I only have a uniform distribution function between [0,1]. And from this distribution, I should generate a sequence of Rayleigh distributed random variable using some software.

Anyhow, I was able to finish the problem using the formula from the Wikipedia article:

$$(1)\;\;\;\;X=\sigma\sqrt{-2\ln(U)}$$

However, there is only one thing I could not understand. I tried many times to derive formula $(1)$ using the Inverse transform sampling method, but I could not.

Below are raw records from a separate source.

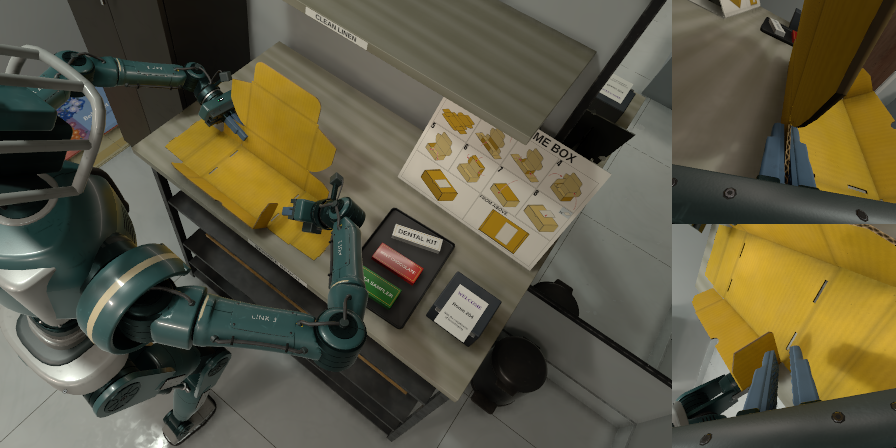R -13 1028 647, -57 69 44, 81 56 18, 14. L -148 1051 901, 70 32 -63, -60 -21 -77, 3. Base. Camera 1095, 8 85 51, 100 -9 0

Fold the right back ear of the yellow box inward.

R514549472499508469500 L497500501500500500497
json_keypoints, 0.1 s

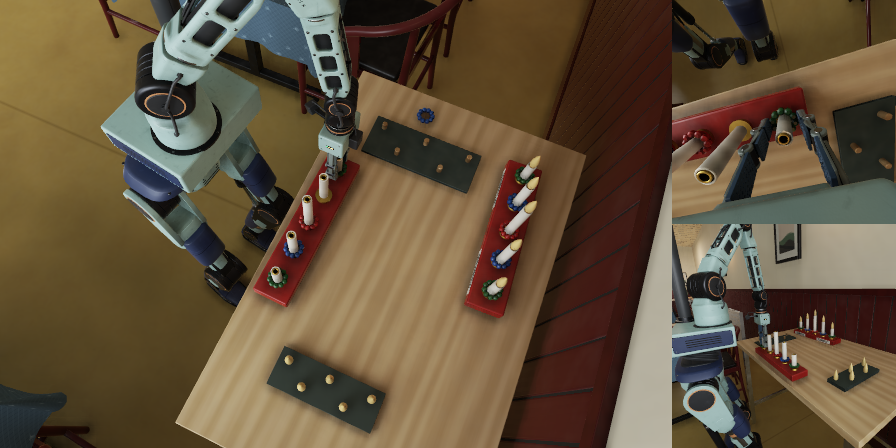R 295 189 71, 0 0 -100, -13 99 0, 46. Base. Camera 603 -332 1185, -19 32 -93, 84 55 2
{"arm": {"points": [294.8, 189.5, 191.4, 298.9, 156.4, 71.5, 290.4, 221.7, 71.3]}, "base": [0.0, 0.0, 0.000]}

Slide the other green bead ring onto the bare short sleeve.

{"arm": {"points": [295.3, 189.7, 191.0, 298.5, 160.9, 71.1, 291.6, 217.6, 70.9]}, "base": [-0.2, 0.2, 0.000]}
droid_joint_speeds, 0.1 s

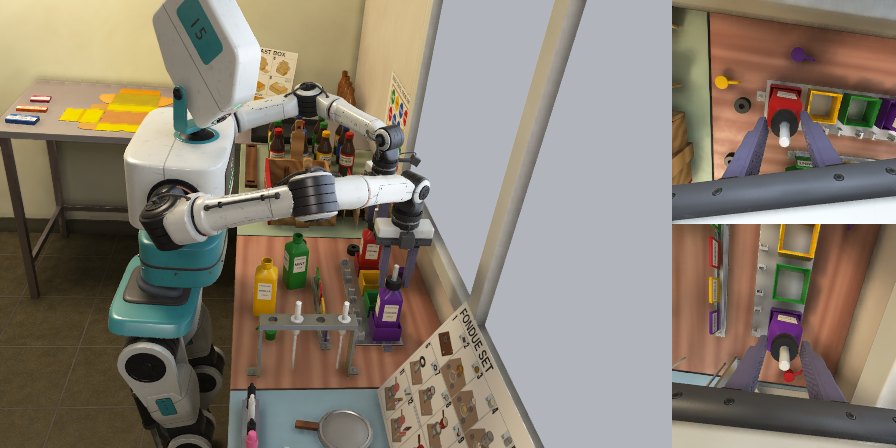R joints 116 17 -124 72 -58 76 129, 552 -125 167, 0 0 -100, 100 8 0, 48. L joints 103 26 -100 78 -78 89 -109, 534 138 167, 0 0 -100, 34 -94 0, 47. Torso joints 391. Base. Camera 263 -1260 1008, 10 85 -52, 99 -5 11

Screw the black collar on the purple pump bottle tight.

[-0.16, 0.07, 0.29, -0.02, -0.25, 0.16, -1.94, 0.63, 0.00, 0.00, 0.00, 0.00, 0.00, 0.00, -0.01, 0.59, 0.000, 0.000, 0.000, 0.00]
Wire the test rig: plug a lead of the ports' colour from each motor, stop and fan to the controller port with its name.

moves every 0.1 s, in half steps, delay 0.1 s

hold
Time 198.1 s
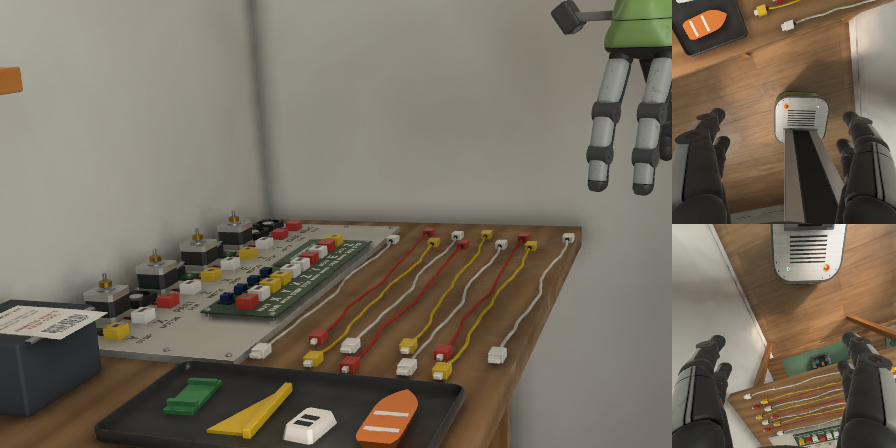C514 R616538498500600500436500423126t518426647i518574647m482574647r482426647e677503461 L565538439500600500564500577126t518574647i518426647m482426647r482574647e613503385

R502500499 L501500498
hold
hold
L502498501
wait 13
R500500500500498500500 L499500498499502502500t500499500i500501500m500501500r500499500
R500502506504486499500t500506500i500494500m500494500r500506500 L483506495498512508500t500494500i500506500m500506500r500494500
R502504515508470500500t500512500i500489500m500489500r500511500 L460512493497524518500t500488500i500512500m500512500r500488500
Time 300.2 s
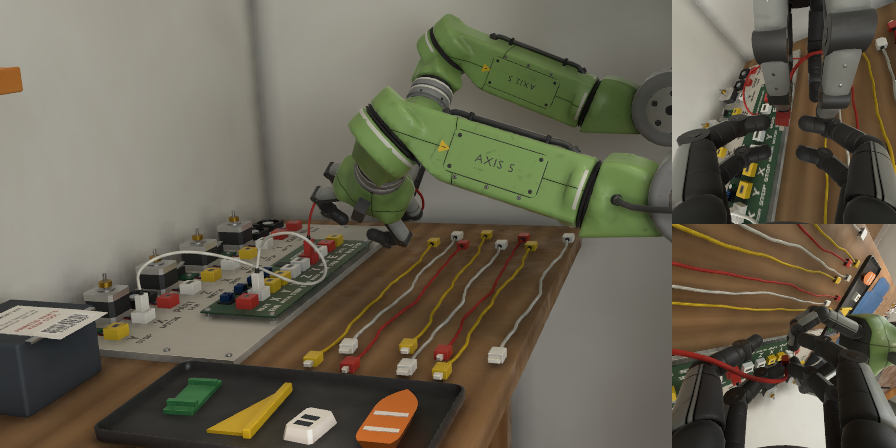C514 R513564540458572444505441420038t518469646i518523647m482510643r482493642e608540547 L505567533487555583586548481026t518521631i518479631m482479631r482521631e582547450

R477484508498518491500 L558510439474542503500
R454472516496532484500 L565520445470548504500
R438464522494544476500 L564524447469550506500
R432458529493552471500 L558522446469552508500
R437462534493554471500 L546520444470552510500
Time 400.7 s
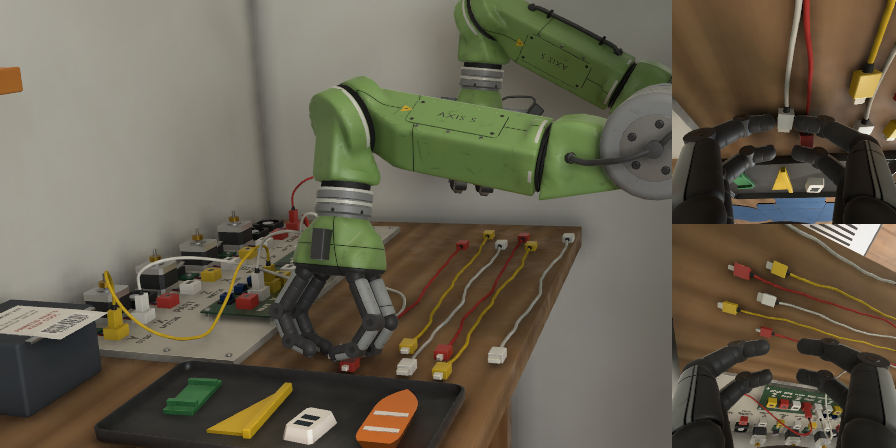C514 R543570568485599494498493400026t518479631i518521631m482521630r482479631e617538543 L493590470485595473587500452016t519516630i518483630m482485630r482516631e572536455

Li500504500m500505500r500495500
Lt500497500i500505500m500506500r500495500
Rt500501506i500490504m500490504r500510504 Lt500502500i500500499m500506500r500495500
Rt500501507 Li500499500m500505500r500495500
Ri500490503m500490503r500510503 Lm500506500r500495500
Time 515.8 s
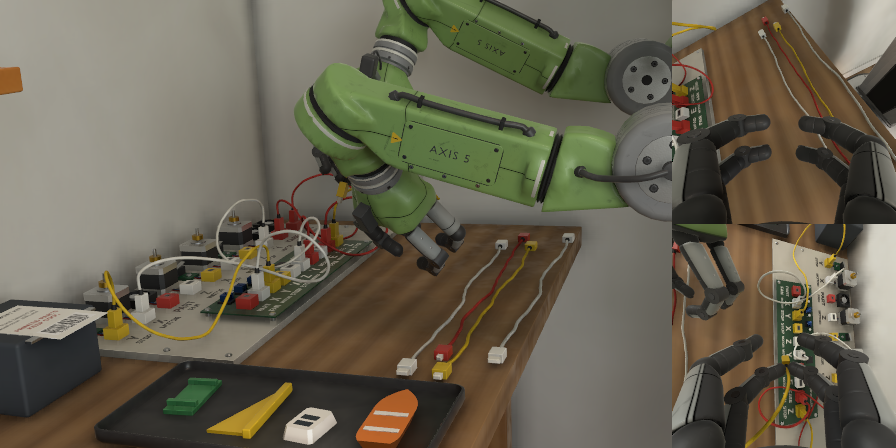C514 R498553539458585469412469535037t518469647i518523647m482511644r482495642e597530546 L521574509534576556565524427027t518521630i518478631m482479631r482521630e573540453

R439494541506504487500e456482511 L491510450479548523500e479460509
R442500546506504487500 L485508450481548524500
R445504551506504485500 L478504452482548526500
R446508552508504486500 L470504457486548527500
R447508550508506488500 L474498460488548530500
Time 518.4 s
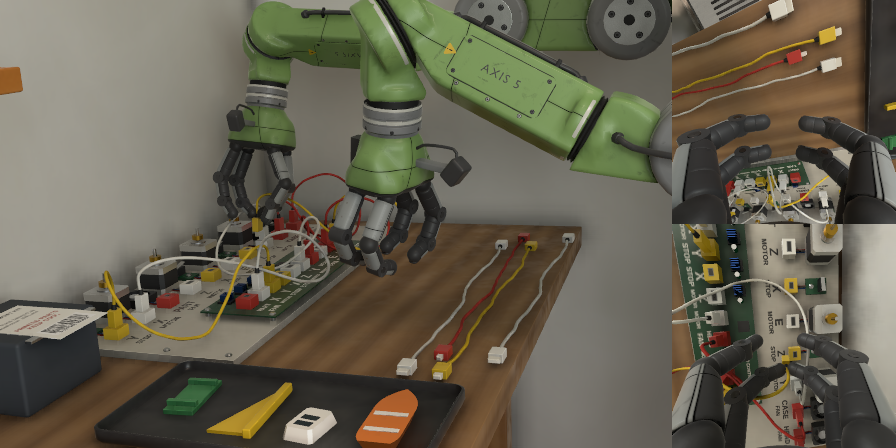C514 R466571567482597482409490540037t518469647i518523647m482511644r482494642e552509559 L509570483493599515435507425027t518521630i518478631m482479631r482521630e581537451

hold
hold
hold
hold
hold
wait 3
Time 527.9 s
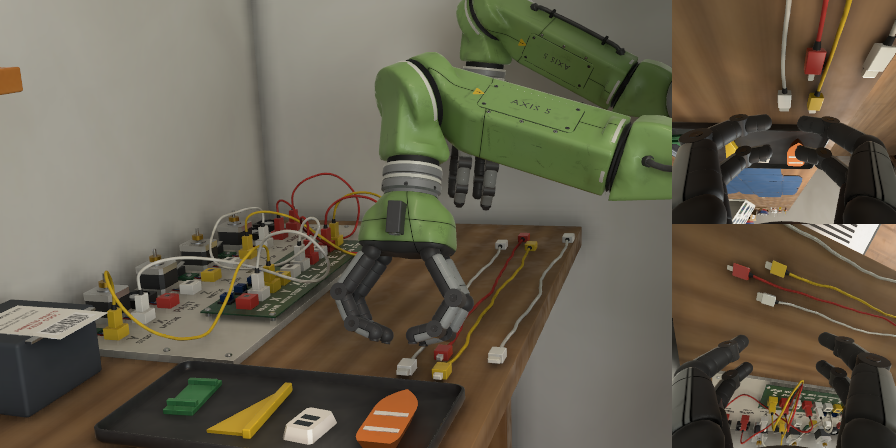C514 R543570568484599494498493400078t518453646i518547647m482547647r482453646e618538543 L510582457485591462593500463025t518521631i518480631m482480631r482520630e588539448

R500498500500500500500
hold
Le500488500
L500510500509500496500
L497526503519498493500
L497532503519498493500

Can someone show me the steps of how $(1)$ is found?

Answer 1

If random variable $X$ has CDF $F(x)$, then $F^{-1}(U)$ is a sample of $X$ where $U$ is uniformly distributed on the unit interval. This is a standard result in probability theory, and I assume that you do not need a proof of this.

The CDF of a Rayleigh random variable $X$ is $$F(x) = 1 - \exp\left(-\frac{x^2}{2\sigma^2}\right), ~~x \geq 0,$$ and so $F^{-1}(y) = \sigma\sqrt{-2\ln(1-y)}$. But, since $1-U$ is also uniformly distributed on the unit interval, we save one subtraction by using $X = \sigma\sqrt{-2\ln( U})$ instead.